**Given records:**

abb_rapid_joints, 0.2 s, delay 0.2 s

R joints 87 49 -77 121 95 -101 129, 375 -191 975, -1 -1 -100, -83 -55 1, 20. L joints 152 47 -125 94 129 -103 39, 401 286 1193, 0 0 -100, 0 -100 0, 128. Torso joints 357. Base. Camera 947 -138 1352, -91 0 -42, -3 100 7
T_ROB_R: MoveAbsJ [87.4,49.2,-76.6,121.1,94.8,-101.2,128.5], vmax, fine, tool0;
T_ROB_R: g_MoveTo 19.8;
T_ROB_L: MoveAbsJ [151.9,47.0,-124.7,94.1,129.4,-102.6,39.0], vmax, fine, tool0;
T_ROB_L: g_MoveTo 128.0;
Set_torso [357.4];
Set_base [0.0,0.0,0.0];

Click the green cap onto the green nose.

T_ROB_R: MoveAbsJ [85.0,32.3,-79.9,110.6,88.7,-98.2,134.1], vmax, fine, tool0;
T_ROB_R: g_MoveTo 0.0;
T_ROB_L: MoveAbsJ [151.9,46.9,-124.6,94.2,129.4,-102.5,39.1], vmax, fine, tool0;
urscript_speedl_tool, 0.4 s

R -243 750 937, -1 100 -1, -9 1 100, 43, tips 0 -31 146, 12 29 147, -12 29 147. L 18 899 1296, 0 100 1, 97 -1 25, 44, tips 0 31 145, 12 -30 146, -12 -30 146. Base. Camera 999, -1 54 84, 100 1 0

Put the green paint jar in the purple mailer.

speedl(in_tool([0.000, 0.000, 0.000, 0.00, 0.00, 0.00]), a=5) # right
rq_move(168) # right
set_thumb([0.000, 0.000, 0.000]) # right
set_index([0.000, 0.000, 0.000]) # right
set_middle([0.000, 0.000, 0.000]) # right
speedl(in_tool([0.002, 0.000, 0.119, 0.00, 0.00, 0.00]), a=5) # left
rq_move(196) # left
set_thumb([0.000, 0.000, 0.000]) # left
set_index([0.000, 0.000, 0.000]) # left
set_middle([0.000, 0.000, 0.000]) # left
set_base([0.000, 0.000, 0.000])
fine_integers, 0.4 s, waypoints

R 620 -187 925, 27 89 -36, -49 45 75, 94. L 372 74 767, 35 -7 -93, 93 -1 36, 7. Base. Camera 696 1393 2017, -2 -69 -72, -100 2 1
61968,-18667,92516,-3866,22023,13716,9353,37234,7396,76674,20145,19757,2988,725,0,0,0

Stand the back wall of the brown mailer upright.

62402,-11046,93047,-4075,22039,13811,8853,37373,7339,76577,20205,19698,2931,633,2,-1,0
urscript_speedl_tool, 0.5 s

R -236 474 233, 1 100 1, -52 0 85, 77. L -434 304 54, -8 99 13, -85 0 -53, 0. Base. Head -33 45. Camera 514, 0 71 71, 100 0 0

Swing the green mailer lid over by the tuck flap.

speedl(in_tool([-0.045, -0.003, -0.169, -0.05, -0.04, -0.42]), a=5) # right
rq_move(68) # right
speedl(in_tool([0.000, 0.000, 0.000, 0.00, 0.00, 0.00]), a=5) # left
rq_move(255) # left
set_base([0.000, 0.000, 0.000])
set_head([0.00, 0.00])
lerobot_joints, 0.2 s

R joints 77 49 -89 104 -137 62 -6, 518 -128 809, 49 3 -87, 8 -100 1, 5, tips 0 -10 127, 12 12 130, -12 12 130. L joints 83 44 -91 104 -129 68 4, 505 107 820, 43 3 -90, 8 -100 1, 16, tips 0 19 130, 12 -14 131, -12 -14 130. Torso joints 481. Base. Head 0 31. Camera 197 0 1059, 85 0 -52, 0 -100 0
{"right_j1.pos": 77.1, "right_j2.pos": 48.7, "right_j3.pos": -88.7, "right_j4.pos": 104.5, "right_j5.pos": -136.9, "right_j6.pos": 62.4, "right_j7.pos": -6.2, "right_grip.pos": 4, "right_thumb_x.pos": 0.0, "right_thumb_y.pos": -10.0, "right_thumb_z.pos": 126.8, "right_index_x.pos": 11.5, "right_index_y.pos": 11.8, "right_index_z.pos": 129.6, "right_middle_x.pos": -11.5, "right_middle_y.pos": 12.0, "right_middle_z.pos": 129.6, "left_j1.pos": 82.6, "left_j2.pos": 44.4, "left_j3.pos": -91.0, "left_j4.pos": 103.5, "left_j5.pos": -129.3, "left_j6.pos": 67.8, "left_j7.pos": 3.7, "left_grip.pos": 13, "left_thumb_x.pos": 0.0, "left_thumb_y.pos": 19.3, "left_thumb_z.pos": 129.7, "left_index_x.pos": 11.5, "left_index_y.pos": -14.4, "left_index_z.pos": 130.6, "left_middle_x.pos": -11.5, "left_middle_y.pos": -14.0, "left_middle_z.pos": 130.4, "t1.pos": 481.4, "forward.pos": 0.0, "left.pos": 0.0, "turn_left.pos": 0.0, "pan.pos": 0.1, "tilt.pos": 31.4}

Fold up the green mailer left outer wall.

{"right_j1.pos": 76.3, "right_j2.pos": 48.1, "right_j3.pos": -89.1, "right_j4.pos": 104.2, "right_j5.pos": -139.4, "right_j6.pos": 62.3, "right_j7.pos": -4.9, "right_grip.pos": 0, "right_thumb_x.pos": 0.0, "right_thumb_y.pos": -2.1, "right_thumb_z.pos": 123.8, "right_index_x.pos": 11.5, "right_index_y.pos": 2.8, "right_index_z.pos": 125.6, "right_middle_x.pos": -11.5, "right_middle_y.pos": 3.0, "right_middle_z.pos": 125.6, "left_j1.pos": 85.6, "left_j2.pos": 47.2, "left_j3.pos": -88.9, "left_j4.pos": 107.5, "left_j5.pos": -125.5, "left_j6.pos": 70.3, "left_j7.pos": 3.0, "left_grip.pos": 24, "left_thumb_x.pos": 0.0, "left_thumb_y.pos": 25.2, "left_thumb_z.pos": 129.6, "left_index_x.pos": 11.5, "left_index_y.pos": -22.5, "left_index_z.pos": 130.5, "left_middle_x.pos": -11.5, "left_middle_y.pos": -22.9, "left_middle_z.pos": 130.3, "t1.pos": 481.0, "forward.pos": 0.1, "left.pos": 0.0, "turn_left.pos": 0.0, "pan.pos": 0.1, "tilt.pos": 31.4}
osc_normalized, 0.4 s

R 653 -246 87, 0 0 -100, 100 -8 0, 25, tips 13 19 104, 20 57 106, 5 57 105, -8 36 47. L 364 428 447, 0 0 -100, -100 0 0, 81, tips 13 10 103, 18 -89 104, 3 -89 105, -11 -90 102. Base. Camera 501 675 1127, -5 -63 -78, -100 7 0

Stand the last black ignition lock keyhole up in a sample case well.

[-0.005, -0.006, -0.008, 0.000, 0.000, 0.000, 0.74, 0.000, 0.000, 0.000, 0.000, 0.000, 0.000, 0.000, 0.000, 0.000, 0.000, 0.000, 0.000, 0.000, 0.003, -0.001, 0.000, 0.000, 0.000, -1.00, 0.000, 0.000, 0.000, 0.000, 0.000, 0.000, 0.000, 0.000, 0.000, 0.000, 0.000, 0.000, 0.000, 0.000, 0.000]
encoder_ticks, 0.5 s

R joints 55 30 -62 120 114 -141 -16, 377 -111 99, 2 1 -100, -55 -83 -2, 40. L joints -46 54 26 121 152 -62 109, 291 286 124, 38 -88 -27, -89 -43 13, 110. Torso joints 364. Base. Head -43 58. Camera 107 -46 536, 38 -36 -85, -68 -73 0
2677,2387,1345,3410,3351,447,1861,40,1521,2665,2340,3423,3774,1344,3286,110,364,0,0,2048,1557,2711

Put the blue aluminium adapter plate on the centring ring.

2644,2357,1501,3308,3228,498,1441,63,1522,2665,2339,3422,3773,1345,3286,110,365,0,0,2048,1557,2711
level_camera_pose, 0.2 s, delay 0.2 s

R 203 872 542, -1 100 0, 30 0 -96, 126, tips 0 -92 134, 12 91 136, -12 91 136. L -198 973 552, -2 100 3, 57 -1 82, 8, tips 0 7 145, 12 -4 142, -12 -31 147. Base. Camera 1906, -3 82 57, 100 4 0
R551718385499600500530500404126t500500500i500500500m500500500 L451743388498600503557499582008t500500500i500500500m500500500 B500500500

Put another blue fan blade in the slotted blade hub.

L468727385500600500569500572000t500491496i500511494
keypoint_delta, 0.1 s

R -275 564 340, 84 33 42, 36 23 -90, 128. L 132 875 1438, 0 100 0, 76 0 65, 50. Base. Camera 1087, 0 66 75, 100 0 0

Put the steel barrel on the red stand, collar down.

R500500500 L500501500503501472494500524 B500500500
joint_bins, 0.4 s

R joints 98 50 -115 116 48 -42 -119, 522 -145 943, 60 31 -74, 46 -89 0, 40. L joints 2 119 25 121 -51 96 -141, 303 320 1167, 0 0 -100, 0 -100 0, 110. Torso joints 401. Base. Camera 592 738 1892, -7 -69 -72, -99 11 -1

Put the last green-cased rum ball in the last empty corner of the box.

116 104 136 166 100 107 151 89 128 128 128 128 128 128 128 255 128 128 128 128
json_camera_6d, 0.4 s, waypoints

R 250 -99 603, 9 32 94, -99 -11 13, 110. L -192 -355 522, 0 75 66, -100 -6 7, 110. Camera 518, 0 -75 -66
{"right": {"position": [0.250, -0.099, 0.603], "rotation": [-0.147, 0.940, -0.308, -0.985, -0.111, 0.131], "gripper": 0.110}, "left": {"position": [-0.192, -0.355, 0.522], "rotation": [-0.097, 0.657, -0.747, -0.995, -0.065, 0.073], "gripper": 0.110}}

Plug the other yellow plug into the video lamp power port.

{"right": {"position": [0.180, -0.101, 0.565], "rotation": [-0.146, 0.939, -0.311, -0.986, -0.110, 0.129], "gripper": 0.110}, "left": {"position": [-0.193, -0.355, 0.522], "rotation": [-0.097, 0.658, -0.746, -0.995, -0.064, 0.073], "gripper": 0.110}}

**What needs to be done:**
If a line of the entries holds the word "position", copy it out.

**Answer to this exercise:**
{"right": {"position": [0.250, -0.099, 0.603], "rotation": [-0.147, 0.940, -0.308, -0.985, -0.111, 0.131], "gripper": 0.110}, "left": {"position": [-0.192, -0.355, 0.522], "rotation": [-0.097, 0.657, -0.747, -0.995, -0.065, 0.073], "gripper": 0.110}}
{"right": {"position": [0.180, -0.101, 0.565], "rotation": [-0.146, 0.939, -0.311, -0.986, -0.110, 0.129], "gripper": 0.110}, "left": {"position": [-0.193, -0.355, 0.522], "rotation": [-0.097, 0.658, -0.746, -0.995, -0.064, 0.073], "gripper": 0.110}}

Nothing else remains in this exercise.